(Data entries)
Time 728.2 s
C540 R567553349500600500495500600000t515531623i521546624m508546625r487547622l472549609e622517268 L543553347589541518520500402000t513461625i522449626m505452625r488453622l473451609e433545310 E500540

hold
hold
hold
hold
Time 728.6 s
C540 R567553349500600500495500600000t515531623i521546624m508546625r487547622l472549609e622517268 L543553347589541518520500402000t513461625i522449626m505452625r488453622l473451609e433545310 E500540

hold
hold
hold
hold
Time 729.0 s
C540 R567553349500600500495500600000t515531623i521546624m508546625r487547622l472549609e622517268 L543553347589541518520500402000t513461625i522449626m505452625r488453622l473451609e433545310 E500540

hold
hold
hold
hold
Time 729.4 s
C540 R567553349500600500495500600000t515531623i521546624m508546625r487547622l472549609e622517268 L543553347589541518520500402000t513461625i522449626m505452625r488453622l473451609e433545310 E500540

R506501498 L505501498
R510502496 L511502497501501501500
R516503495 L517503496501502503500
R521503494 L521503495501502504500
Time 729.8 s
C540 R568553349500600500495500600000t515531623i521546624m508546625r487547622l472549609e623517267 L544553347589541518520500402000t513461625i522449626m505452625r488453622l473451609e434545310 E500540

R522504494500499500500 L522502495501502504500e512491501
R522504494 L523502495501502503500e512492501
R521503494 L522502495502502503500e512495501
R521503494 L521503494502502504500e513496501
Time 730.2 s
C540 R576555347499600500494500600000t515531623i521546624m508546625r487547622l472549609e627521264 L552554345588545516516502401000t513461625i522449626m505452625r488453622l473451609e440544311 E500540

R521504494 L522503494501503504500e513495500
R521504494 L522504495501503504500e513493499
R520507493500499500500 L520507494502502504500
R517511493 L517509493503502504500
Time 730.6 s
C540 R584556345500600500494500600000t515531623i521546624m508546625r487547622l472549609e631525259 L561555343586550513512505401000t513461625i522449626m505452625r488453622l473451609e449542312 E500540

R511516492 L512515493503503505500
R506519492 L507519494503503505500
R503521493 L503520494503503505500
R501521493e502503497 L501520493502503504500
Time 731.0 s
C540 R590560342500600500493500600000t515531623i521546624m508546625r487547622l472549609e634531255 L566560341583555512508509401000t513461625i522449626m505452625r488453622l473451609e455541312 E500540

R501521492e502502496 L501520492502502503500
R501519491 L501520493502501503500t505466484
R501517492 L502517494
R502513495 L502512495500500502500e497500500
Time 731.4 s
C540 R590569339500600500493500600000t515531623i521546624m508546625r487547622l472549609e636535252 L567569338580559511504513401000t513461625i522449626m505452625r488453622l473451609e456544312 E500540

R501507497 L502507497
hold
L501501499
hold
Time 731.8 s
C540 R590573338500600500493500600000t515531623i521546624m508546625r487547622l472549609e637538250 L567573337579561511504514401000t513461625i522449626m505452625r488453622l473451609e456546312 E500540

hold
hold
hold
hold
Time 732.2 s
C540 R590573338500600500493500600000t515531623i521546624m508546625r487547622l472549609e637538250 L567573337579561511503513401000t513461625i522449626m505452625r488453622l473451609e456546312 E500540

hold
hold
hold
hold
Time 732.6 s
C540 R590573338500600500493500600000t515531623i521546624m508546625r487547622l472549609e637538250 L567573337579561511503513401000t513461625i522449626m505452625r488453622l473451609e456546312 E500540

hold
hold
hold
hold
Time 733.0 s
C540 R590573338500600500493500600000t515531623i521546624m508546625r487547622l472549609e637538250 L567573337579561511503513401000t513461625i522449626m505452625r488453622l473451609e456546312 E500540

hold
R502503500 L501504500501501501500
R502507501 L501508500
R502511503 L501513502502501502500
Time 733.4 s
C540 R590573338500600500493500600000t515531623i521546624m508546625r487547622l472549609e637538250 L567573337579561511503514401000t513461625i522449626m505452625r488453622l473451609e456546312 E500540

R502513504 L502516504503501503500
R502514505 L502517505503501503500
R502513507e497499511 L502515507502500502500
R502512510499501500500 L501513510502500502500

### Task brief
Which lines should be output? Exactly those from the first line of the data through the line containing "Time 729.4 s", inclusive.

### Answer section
Time 728.2 s
C540 R567553349500600500495500600000t515531623i521546624m508546625r487547622l472549609e622517268 L543553347589541518520500402000t513461625i522449626m505452625r488453622l473451609e433545310 E500540

hold
hold
hold
hold
Time 728.6 s
C540 R567553349500600500495500600000t515531623i521546624m508546625r487547622l472549609e622517268 L543553347589541518520500402000t513461625i522449626m505452625r488453622l473451609e433545310 E500540

hold
hold
hold
hold
Time 729.0 s
C540 R567553349500600500495500600000t515531623i521546624m508546625r487547622l472549609e622517268 L543553347589541518520500402000t513461625i522449626m505452625r488453622l473451609e433545310 E500540

hold
hold
hold
hold
Time 729.4 s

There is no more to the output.